Gold and Silver Shouldn’t Be Taxed as Legal Tender, Say Increasing Numbers of Americans

Gold and Silver Set to Resume Upward Trend This Week
Published on: May 13, 2024

On May 8th, U.S. Representative Alex Mooney (R-WV) reintroduced The Monetary Metals Tax Neutrality Act (H.R. 8279),” a “sound money bill” aimed at eliminating federal income tax on gold and silver coins and bullion. According to Mooney, the basis for this is the assertion that, as per the U.S. Constitution, gold and silver coins are money and legal tender.

Reps. Scott Perry (R-PA) and Randy Weber (R-TX) are also co-sponsors of this bill. Additionally, the Sound Money Defense League (SMDL), Money Metals Exchange, and free-market activists also support this initiative.

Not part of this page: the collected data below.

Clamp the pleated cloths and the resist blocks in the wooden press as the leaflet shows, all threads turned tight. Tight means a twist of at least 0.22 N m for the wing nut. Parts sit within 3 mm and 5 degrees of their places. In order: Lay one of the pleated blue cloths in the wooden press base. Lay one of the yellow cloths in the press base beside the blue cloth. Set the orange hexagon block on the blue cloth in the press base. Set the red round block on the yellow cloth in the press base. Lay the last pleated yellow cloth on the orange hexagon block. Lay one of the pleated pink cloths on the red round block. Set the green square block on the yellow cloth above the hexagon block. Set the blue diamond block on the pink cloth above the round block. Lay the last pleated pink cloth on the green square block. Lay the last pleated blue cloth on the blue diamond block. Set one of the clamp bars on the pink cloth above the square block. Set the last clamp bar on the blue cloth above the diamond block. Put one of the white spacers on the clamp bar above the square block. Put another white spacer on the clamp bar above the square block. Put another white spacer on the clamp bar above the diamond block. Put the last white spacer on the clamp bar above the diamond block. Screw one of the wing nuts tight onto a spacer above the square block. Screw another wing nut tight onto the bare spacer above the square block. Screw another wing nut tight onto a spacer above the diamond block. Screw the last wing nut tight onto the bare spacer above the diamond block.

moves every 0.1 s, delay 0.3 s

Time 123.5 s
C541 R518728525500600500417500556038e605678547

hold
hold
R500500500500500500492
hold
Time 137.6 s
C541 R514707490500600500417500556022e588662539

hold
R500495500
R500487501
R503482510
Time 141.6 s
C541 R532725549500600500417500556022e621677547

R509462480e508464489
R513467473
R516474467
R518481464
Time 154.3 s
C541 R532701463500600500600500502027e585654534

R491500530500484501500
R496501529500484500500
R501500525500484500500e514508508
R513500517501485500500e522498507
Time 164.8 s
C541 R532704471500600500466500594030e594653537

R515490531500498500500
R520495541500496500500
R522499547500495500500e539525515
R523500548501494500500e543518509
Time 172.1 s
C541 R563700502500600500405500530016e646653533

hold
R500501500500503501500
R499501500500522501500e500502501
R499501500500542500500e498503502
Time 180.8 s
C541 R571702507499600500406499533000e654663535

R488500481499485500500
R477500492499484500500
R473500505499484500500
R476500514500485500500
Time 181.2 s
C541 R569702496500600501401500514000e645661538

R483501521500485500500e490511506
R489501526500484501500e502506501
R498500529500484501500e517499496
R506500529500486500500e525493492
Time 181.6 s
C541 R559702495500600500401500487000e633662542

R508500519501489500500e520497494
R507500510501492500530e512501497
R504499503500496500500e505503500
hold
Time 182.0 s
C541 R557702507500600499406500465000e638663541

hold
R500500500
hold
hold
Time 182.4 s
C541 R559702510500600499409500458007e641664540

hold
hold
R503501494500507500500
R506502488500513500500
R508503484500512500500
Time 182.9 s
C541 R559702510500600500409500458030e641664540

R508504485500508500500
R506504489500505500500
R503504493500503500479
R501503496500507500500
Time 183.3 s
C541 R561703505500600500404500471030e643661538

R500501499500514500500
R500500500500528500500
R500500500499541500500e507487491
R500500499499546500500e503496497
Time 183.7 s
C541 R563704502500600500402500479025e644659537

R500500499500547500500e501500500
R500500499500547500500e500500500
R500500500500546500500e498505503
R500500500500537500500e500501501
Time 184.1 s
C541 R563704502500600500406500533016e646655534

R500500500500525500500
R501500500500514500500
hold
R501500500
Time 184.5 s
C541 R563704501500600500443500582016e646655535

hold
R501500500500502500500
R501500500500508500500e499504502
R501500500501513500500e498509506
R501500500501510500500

If passed and enacted, this bill would designate gold and silver as non-taxable entities, placing them on par with the U.S. dollar. Profits or losses from the sale or exchange of gold and silver bars and coins would not be included in the scope of income tax. However, under current tax laws, the Internal Revenue Service (IRS) categorizes gold and silver as “collectibles,” subjecting them to the same high long-term capital gains tax rate of up to 28% as art, Beanie Babies, and baseball cards.

Considering gold and silver as collectibles is deemed extremely unfair and discriminatory if they are to be treated as legal tender. Moreover, capital gains on precious metals do not typically represent real value appreciation but rather nominal appreciation driven by inflation caused by the Federal Reserve and the declining purchasing power of the U.S. dollar.

Inflation in the U.S. is eroding the purchasing power of American consumers, leading them to increasingly turn to gold and silver as a means to safeguard their wealth and achieve value preservation. The inflation in the U.S. is not caused by CEOs of supermarkets or leaders of other countries but is a result of the Federal Reserve and federal policy. Therefore, individuals have the right to seek alternatives to the U.S. dollar to protect their savings, and the federal government has a responsibility to abolish discriminatory policies against gold and silver.

Confidence in the U.S. dollar is gradually waning globally, as central banks worldwide continue to increase their holdings of gold. Internally, confidence in the U.S. dollar is also diminishing, exemplified by an increasing number of states recognizing gold and silver as legal tender. Currently, 31 states in the U.S. have officially declared currency independence and acknowledge gold as money.

Last month, Nebraska became the 12th state to eliminate capital gains tax on the sale of gold and silver through a legislative act. Earlier this year, Alabama also abolished capital gains tax on gold and silver. Looking back over the past few years, similar acts have been approved by Arizona, Arkansas, and Utah. Looking ahead to 2024, Iowa, Georgia, Oklahoma, Missouri, and Kansas are considering income tax exemption policies.

Simultaneously, last month, Kentucky ceased the sales tax on gold and silver, becoming the 45th state in the U.S. to not impose sales tax on gold and silver.